The problem can be reformulated as:

What is the minimum number of operations required to make $\textrm{diff}(N) = 0$ for all nodes?

Algorithm

STEP 1. Delete every edge $(N,M)$ such that $N \in A$, $M \in B$, $\textrm{diff}(N) > 0$ and $\textrm{diff}(M) > 0$.

STEP 2. For every node $N \in A$ with $\textrm{diff}(N) < 0$, if there exists $M \in B$ having $\textrm{diff}(M) < 0$, add an edge $(N,M)$.

After the two steps, you'll have a balanced bipartite graph in which:

CASE 1. $\textrm{diff}(N) = 0$ for each node $N$. (OK, stop.)

CASE 2. One of the two partitions has some nodes with $\textrm{diff} > 0$ and some nodes with $\textrm{diff} < 0$.

  • In this case you can "transfer" degrees between those nodes using 2 operations (delete + add). For example if $(N_1,M_1),(N_2,M_2) \in E$ and $\textrm{diff}(M_1) = 1$, $\textrm{diff}(M_2) = -1$ then delete edge $(N_1,M_1)$ and add $(N_1,M_2)$ (the operation will preserve $\textrm{diff}(N_1) = 0$.

You will end with

CASE 3. Both partitions have some nodes with $\textrm{diff} > 0$ (or both have some nodes with $\textrm{diff} < 0$). In this case you can transfer degree following this procedure (suppose $p$ nodes of $A$ and $q$ nodes of $B$ have $\textrm{diff} > 0$):

  • For every node $N \in A$ with $\textrm{diff}(N) > 0$, delete edge $(N,X)$ where $X$ is the node in $B$ (linked to $N$) having the lowest degree.

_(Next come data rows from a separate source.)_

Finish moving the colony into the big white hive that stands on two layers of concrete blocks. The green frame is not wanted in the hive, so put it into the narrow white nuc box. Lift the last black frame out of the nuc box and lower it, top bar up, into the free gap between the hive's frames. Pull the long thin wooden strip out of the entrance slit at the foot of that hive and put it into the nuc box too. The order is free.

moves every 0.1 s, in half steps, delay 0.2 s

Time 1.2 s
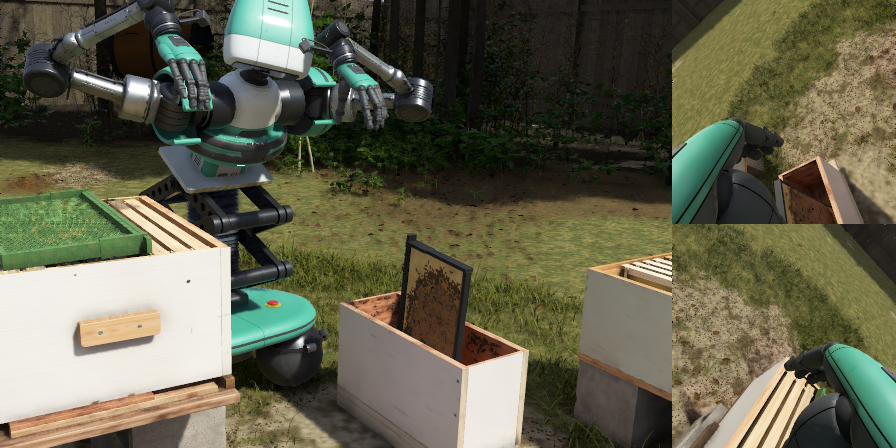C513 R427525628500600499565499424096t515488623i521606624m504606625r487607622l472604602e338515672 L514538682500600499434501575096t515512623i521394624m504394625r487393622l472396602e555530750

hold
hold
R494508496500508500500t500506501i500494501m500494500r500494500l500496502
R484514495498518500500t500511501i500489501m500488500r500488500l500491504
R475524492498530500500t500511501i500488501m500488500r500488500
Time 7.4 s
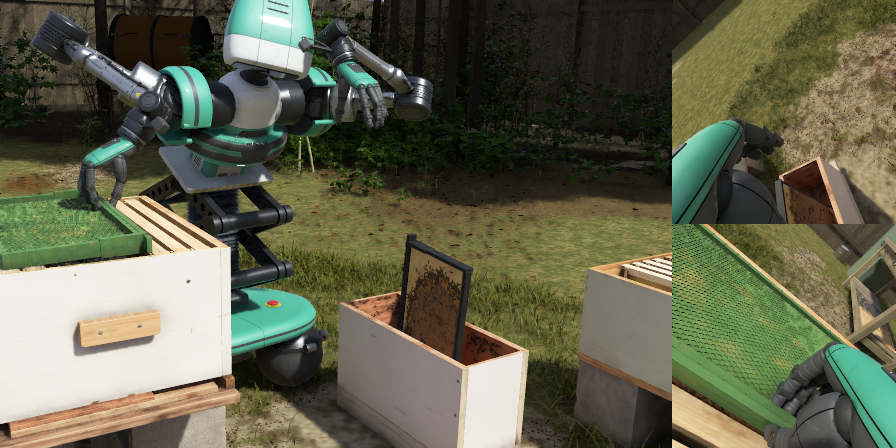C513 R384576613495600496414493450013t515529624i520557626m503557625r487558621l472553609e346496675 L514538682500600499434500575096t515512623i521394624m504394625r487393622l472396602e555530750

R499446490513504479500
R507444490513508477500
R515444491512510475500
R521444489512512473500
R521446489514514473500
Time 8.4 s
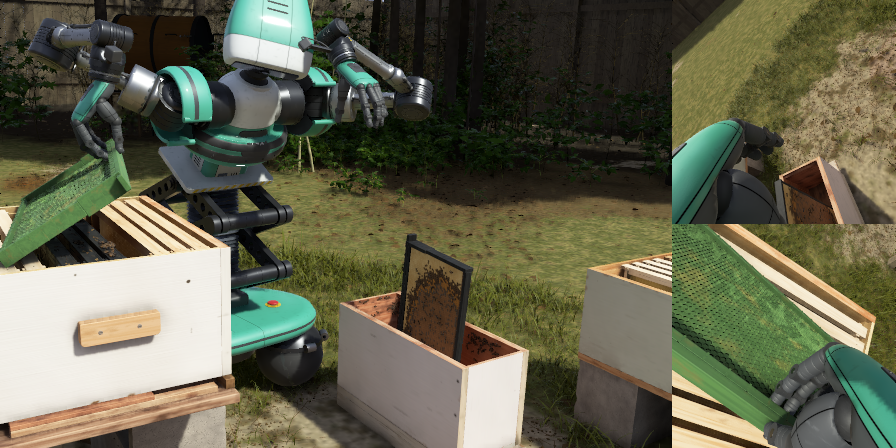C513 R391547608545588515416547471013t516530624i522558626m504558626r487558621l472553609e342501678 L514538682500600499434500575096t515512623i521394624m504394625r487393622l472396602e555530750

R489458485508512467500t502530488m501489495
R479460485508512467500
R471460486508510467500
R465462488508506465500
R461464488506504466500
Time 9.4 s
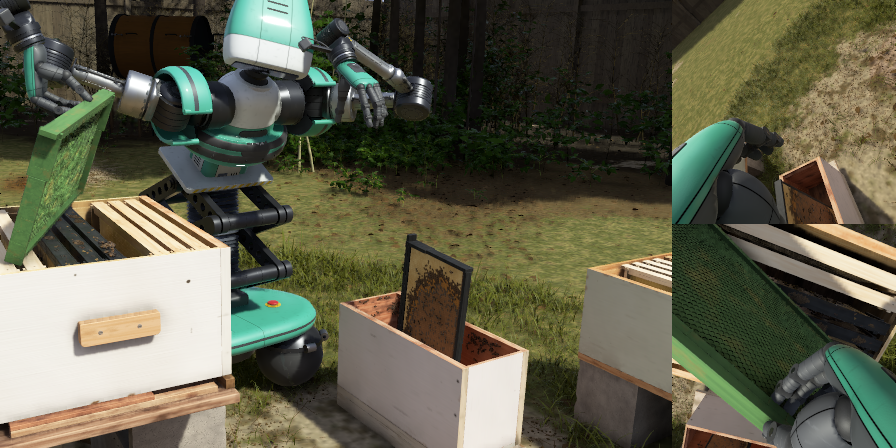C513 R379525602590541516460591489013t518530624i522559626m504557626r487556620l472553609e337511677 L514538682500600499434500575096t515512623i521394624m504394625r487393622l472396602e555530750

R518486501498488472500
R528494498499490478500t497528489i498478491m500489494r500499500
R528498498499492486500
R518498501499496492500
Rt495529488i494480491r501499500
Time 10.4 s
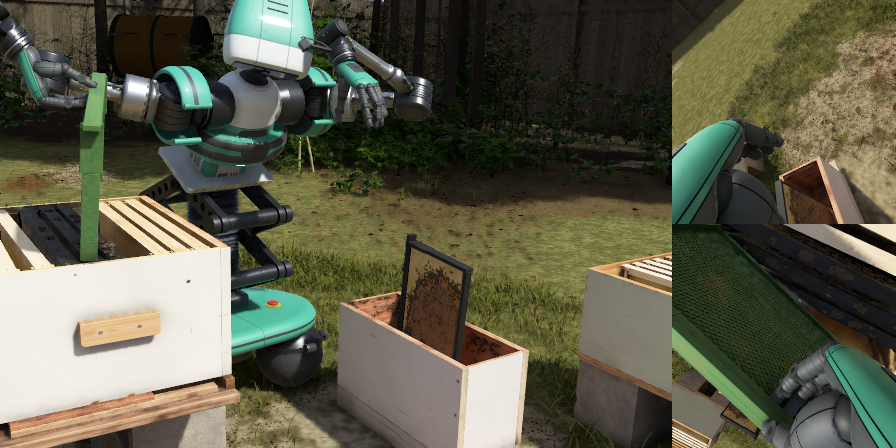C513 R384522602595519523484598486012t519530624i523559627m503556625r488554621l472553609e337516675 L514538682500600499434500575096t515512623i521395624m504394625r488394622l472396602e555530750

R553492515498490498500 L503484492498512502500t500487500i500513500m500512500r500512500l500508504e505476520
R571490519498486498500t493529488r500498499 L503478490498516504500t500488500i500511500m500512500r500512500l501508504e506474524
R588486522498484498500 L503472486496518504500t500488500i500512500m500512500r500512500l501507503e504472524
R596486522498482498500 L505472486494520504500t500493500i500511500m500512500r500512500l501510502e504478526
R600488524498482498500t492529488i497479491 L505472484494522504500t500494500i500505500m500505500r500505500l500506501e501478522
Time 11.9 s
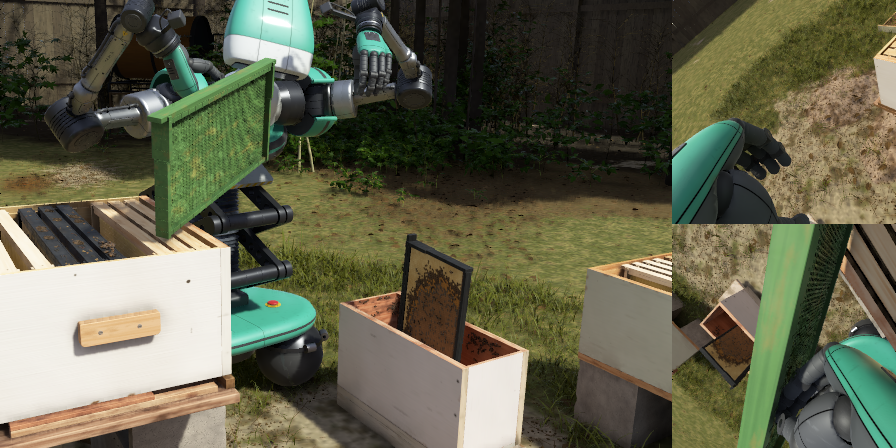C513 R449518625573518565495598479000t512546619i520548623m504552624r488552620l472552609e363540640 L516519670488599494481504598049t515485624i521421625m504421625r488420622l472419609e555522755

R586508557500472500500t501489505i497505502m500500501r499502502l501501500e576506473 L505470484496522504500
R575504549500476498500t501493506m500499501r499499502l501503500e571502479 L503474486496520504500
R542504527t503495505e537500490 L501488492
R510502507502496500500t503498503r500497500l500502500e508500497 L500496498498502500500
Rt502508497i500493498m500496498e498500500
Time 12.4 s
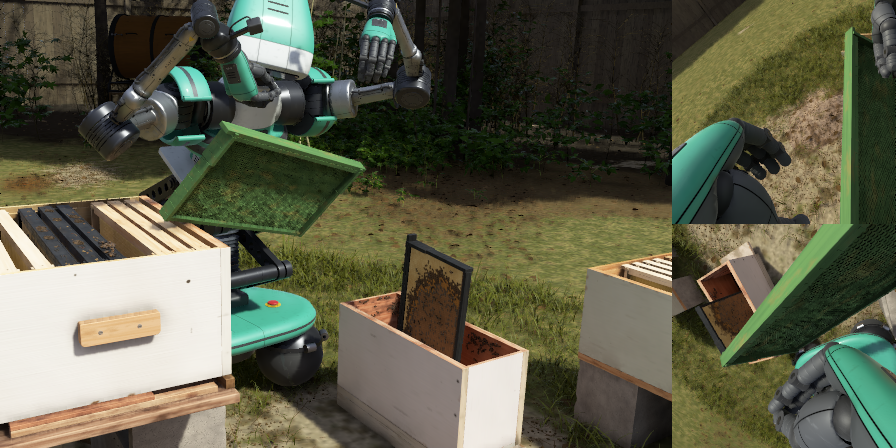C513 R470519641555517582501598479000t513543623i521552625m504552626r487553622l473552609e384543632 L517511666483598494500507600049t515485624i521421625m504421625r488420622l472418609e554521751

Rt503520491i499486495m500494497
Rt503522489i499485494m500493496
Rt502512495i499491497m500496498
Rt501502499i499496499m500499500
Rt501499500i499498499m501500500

  • After this loop all nodes in $A$ will have $\textrm{diff} = 0$, and some nodes in $B$ will have $\textrm{diff} > 0$ and some $\textrm{diff} < 0$. Then transfer degrees using method showed in CASE 2 until every node $M$ has $\textrm{diff}(M) = 0$.

If at CASE 3, $p$ nodes of $A$ and $q$ nodes of B have $\textrm{diff} < 0$ the method is similar (add edge $(N,X)$ where $X$ is the node in $B$ having the highest degree).

Count the number of operations $r$ made and compare it to $k$.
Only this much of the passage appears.